Drawing pictures helps a lot of us understand the logic of the categorical proposition. There are some who find pictorial representations of a proposition's logical structure off-putting. Fortunately, there are plenty of linguistic articulations of this material, but it is also the case that picture-making in categorical logic is systematic, and, once you get the hang of it, very handy. Let's start with a reminder of our four types of categorical proposition:
|
Universal |
Particular |
Affirmative |
All S are P |
Some S are P |
Negative |
No S are P |
Some S are not P |
Here is a way to begin visualizing the relationships between the S and P classes, where a lowercase x symbolizes the particular affirmative, "there is at least one", or "some":
Start by focusing on each of the S circles. In the A-claim (All S are P), the entirety of the S class is inside the P class. In the E-claim (No S are P), the S class is entirely outside of the P class (and, it is worth noting, vice versa). Now, take a look at the arrangement of the circles for the two particular claims, Some S are P and Some S are not P. Notice that they overlap somewhat, which creates three internal areas where a relationship between the categories can be mapped:
In the I-proposition, Some S are P, the x is in the overlap area. Another way to read the diagram, without changing the logical structure of the claim is: There is at least one thing that is both an S and a P. In the O-proposition, Some S are not P.
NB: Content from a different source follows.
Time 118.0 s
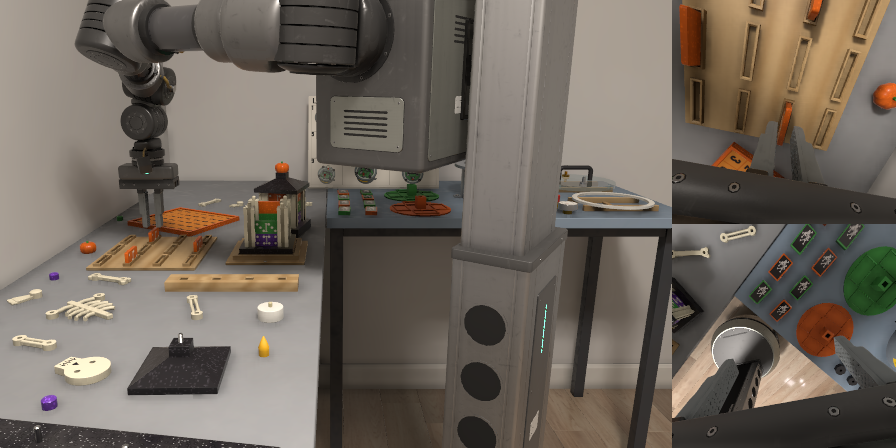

Logicians use this arrangement of circles, which provides a template for all four claim types. The Venn diagram, named after 19th century English mathematician John Venn, provides a visual representation of each claim type's logical structure. Notice that the particular affirmative and particular negative Venn diagrams look just as they do above:
The next question is, how do we diagram the universal propositions? We need a way to express the complete inclusion of S-class members in the P class, and a way to express the complete exclusion of S-class members from the P class. In logic, this is achieved by shading or drawing lines through the area of a circle that is supposed to be empty or, more precisely, that cannot contain any members. It's as if the shading expresses the idea that there's no there there:
Here is another way to visualize the universal claims, where the lines drawn through the area of S that is outside of P, and the overlap area between S and P, for universal affirmative and universal negative propositions, respectively, designates the impossibility of anything being there:
Go back to the original diagram above, in which nested circles represent the universal affirmative proposition, All S are P. Now look at the Venn diagram for the same proposition. You can see that the shaded area of the S category means that there couldn't be an S that isn't included within the P category. Now, do the same for the universal negative proposition, No S are P. In the original diagram above, the two circles are separated, which shows that there isn't even one S that is also a P. The Venn diagram visualizes this relation by way of shading in the area of overlap between the S and P categories.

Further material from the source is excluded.